# Enigmatic Code

Programming Enigma Puzzles

## Enigma 1636: Risky business

From New Scientist #2802, 5th March 2011 [link]

Just before Christmas in Joe’s town, population 20,775, there was a bug going around, which, it was known later, had affected just 75 people. At the time the only test that could detect the bug was just 92 per cent accurate and was never used. Joe wondered, if all the population had been tested, what percentage of those who came up positive would actually have had the bug.

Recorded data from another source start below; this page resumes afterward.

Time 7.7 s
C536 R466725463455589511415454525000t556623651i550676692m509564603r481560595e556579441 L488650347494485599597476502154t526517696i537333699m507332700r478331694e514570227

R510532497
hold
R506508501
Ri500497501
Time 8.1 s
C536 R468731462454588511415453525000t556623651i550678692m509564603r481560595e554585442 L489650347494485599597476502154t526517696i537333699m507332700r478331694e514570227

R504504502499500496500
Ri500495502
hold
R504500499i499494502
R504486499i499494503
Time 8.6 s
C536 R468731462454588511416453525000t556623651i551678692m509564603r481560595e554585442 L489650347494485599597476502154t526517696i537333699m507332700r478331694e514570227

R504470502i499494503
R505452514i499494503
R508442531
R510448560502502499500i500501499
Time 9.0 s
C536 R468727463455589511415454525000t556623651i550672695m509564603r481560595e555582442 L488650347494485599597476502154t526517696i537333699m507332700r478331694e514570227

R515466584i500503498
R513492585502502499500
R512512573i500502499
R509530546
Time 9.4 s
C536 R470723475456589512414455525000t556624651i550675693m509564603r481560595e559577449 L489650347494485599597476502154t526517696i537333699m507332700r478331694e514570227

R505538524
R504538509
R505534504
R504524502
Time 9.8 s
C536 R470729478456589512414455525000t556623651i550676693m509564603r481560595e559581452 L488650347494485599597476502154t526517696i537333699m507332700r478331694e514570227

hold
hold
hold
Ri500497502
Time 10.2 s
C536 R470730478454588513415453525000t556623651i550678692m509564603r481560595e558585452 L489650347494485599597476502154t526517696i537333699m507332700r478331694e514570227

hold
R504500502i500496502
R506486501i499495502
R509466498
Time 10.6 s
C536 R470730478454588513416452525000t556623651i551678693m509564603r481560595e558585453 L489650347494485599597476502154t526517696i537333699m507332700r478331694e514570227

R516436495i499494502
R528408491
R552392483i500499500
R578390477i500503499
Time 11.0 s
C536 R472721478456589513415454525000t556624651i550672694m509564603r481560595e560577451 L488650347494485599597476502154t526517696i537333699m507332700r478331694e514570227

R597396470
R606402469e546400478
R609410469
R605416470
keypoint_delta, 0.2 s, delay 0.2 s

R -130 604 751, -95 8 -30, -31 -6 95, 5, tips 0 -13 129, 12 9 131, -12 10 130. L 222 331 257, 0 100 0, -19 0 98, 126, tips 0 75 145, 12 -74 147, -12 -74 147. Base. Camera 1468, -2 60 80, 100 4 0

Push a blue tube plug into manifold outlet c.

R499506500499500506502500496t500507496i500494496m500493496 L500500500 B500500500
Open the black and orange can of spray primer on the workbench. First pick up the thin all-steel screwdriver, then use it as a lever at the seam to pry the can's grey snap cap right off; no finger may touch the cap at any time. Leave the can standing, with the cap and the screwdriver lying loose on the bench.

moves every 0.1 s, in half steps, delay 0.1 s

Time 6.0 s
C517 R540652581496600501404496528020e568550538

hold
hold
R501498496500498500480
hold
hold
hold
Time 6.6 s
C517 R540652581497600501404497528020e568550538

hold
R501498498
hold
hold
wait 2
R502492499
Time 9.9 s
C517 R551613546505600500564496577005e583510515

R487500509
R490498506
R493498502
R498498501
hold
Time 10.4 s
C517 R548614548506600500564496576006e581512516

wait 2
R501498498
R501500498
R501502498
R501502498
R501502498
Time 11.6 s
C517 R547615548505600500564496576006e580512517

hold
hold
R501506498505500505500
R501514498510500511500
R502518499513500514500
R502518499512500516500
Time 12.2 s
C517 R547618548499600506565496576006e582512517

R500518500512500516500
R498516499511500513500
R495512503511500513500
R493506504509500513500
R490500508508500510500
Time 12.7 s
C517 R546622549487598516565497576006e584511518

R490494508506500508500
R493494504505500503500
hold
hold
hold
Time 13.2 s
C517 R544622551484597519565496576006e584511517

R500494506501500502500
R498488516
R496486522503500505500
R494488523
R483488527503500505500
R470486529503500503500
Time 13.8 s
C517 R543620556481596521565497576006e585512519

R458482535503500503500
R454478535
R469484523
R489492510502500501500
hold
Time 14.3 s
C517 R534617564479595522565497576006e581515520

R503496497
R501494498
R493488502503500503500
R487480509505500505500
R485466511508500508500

What would the percentage have been?

[enigma1636]

### One response to “Enigma 1636: Risky business”

1. jimrandell 12 December 2011 at 5:04 pm

A trivial amount of programming involved in this puzzle. (Runtime: 29ms).

```# if the test is 92% accurate it means that for every 100 people tested
# with the bug 92 of them will test +ve, 8% of them will test -ve.

# also for every 100 people tested without the bug 8 will test +ve and
# 92 will test -ve

# so for a population of 20775 where 75 have the bug

# of the 75 tested with the bug:
# 0.92 * 75 = 69 people will (correctly) test +ve
# 0.08 * 75 =  6 people will (incorrectly) test -ve

# of the 20700 people without the bug:
# 0.08 * 20700 =  1656 people will (incorrectly) test +ve
# 0.92 * 20700 = 19044 people will (correctly) test -ve

# so of those that came up +ve
# 69 / (69 + 1656) = 4% will correctly test +ve

correct = int(0.92 * 75)
incorrect = int(0.08 * 20700)
total = correct + incorrect
print "correctly test +ve = {}% ({} of {} (= {} + {}))".format(100 * correct / total, correct, total, correct, incorrect)
```

Solution: 4% would correctly test positive.